« Tu t'améliores... »
Je dis alors que les mains huilées de Lora continuaient leur va-et-vient le long de mon sexe en érection. Parfois, elle y ajoutait même une torsion experte, intensifiant les sensations qui parcouraient mon corps. J'en étais arrivé là, avec Lora qui s'occupait de moi, à genoux, entièrement nue, après que je lui eus dit que je ne pourrais pas passer la nuit entière avec elle.
Cela avait déclenché chez elle un instinct de protection total, bien qu'elle comprenne que je passerai du temps chez une enseignante. Lora avait donc décidé de me donner du plaisir elle-même, amenant l'Impératrice à genoux tandis qu'elle travaillait sur ma verge.

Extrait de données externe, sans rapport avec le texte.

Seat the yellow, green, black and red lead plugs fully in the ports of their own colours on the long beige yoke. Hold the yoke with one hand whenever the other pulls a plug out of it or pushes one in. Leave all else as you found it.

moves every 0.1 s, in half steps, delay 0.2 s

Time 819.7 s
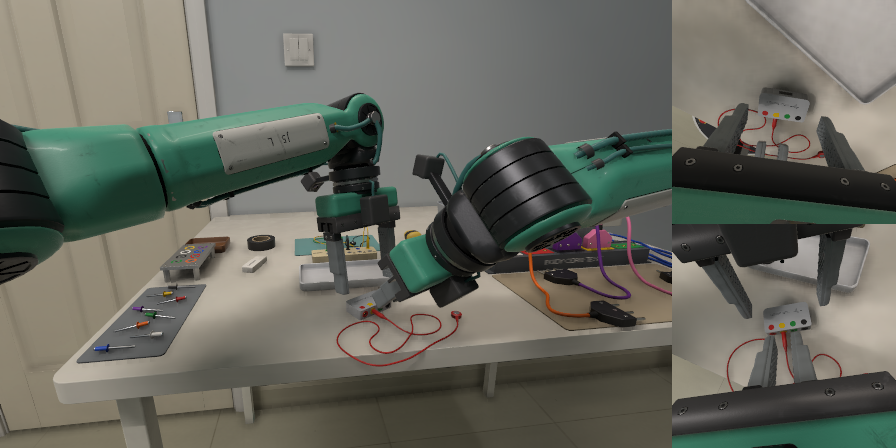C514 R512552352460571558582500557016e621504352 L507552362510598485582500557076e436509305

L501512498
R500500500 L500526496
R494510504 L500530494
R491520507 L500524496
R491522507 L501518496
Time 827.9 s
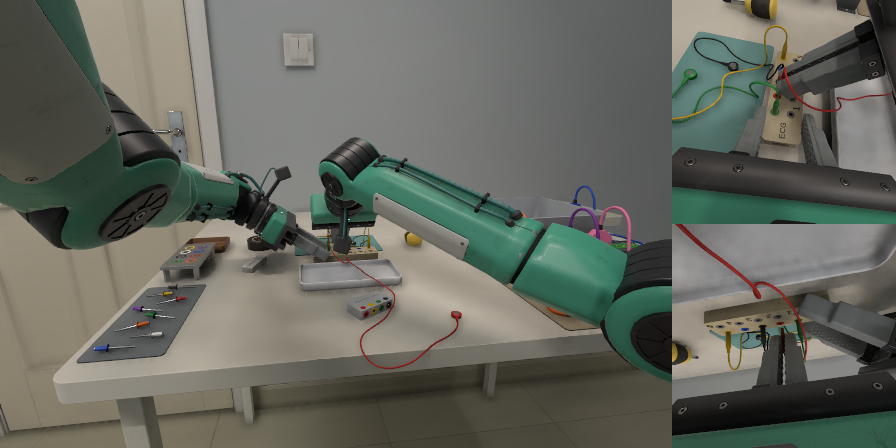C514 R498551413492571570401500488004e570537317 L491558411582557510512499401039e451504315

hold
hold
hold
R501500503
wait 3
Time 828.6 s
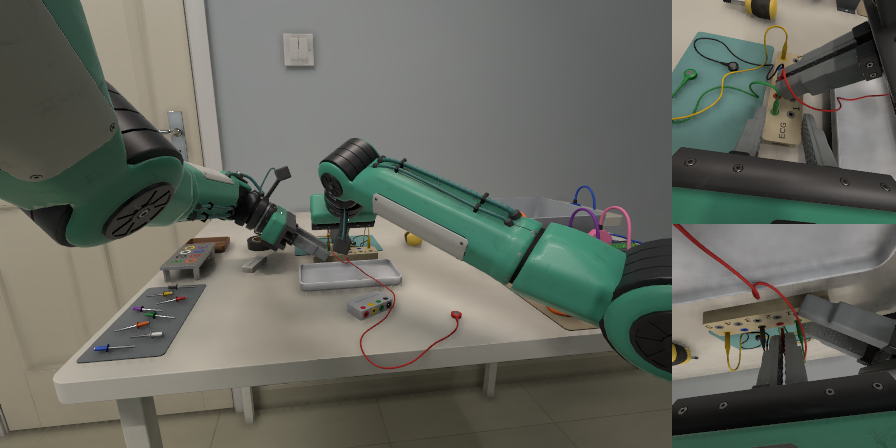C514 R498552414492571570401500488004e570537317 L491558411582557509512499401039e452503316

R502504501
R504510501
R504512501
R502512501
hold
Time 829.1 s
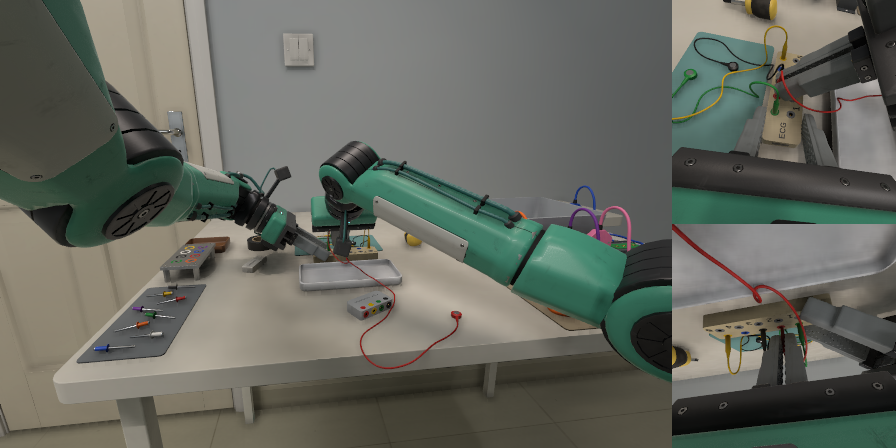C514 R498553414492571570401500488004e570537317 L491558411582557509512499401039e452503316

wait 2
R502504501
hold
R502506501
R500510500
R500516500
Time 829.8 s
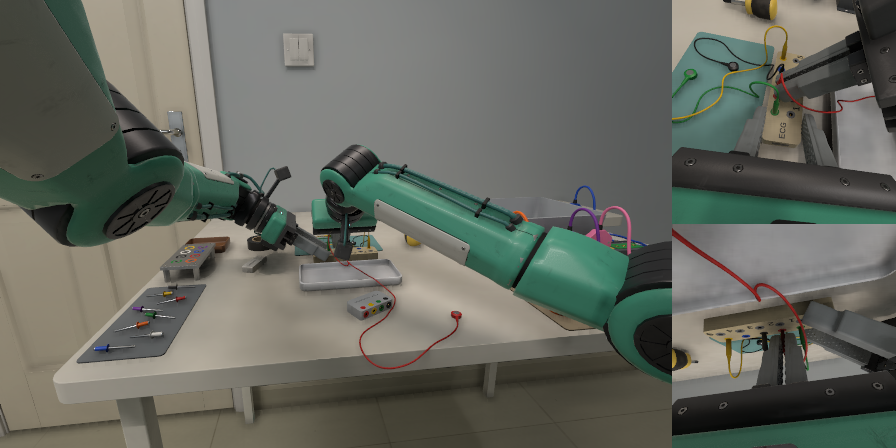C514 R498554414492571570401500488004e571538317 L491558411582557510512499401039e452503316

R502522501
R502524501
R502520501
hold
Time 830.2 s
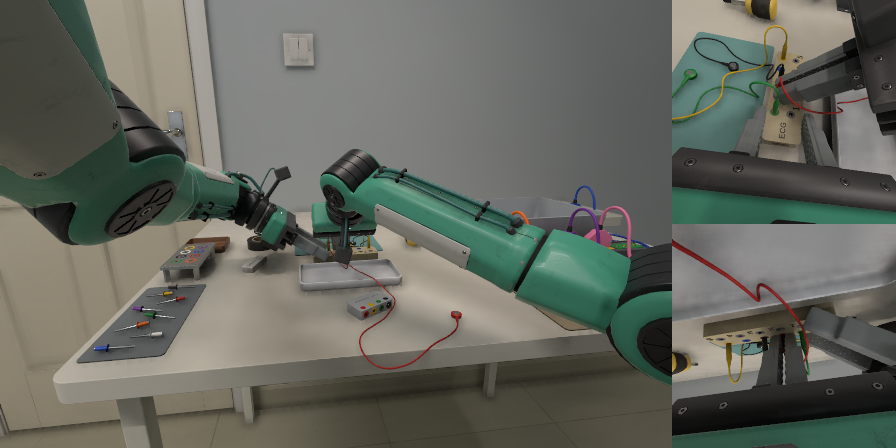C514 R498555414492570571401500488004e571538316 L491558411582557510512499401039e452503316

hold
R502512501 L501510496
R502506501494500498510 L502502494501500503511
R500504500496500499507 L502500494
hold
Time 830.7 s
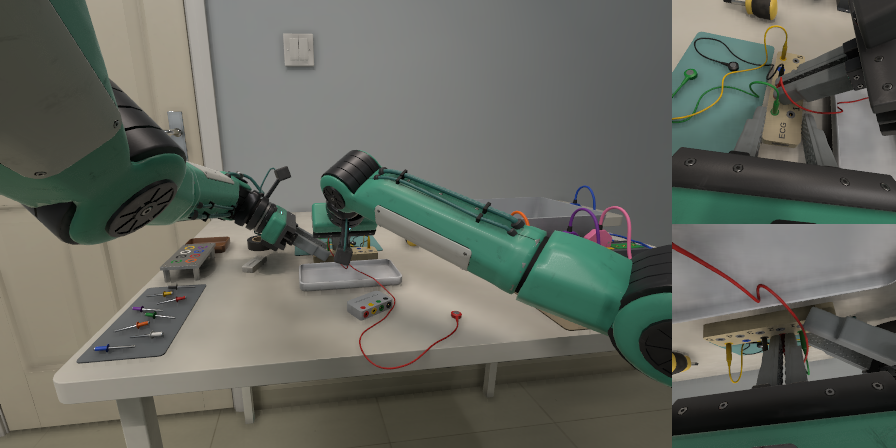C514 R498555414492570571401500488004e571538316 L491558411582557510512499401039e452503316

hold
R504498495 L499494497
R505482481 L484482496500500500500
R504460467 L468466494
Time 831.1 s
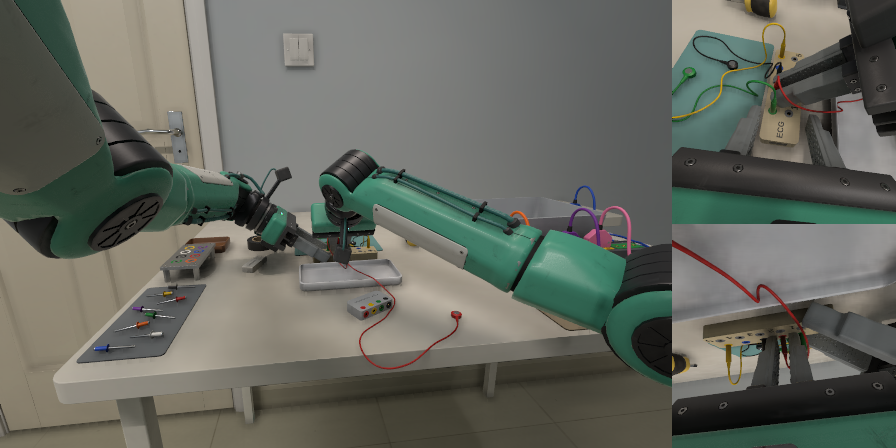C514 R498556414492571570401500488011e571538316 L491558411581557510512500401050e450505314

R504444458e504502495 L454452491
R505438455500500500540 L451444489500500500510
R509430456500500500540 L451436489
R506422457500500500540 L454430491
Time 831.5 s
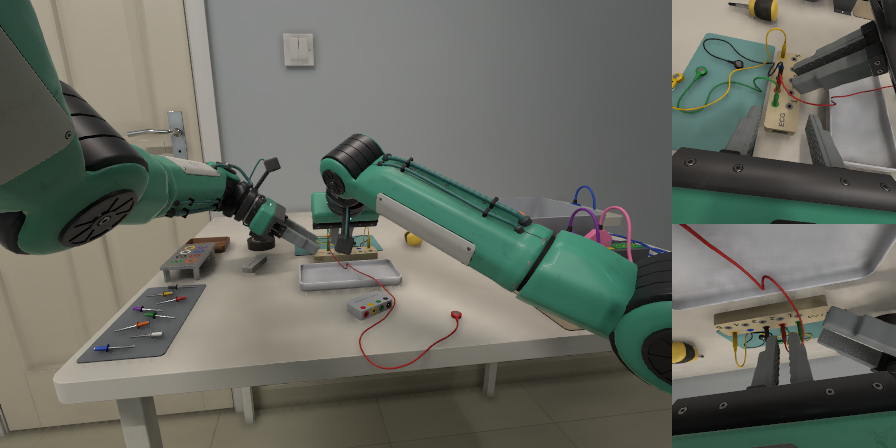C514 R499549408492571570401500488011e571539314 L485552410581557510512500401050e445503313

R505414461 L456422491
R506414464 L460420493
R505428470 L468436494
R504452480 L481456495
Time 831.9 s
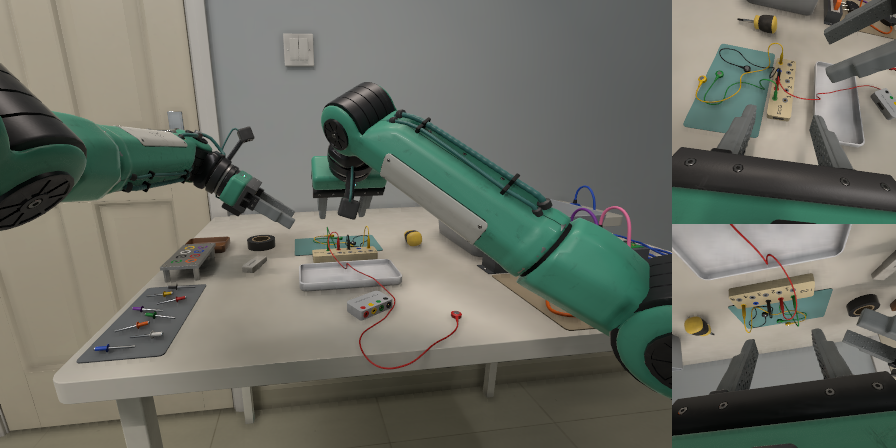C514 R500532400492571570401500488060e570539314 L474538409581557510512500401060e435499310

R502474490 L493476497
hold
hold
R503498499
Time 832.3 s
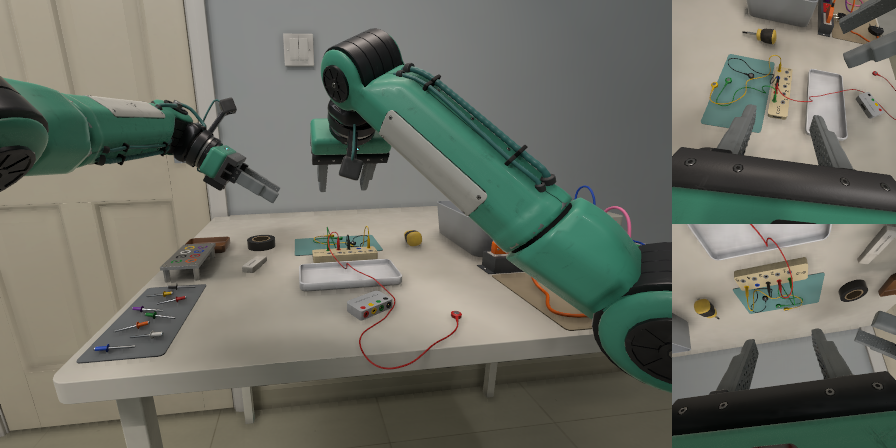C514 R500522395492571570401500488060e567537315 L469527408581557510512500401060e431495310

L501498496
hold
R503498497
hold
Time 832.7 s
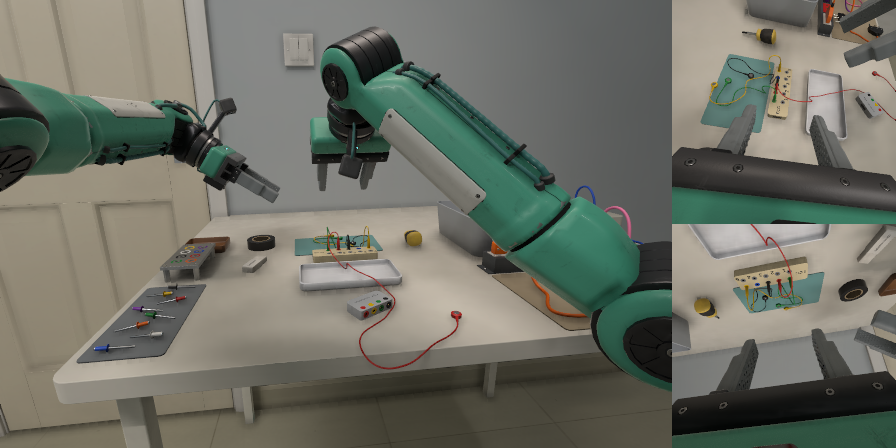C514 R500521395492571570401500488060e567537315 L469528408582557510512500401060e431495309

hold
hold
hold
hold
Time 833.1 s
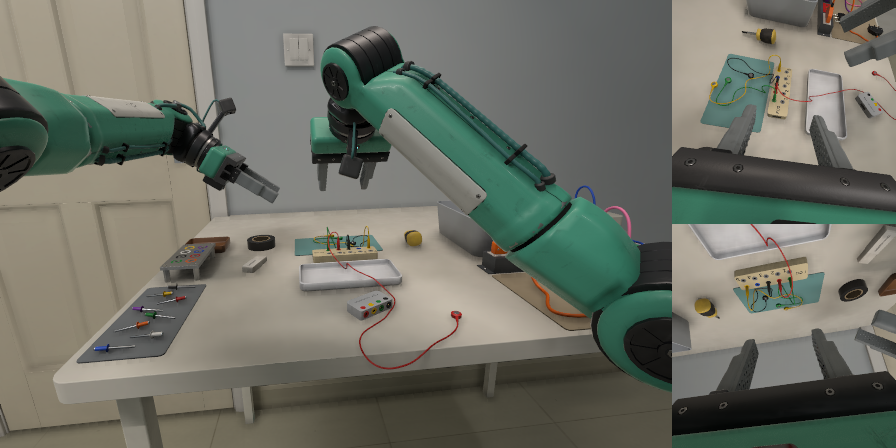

En partant du gland, les mains glissantes de Lora agrippaient légèrement mon bout sensible avec une pression comme si elle le trayait taquinement, avant de redescendre en glissant le long de la hampe.
Ça aurait pu être douloureux si elle l'avait fait à sec. Mais grâce à l'huile, la sensation ne pouvait être décrite que comme céleste. Sa paume et ses doigts huilés enserraient mon membre gonflé en exerçant juste la bonne pression.
Elle variait parfois son tempo — depuis la base, elle faisait glisser ses mains glissantes vers le gland en un mouvement vif, suscitant un maximum de friction plaisante. Puis elle redescendait avec une lenteur et une douceur délibérées, n'utilisant que le bout des doigts, comme pour taquiner ma verge désespérée.
Une fois à la base, son pouce appuyait parfois sur le frein, caressant doucement la bande de tissu qui reliait le gland au prépuce.
Je peinais à retenir le gémissement qui voulait s'échapper de ma bouche.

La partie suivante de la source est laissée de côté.